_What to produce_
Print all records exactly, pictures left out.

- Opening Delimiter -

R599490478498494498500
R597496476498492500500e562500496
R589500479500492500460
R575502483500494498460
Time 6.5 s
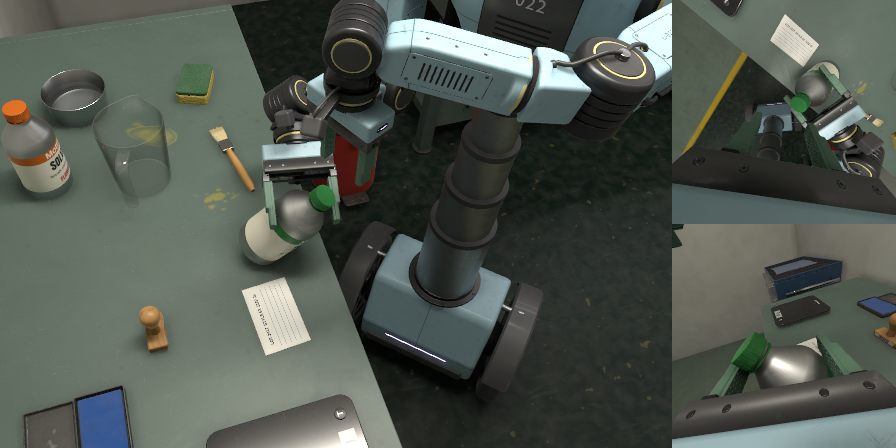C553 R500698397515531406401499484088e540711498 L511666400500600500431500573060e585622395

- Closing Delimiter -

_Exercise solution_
R599490478498494498500
R597496476498492500500e562500496
R589500479500492500460
R575502483500494498460
Time 6.5 s
C553 R500698397515531406401499484088e540711498 L511666400500600500431500573060e585622395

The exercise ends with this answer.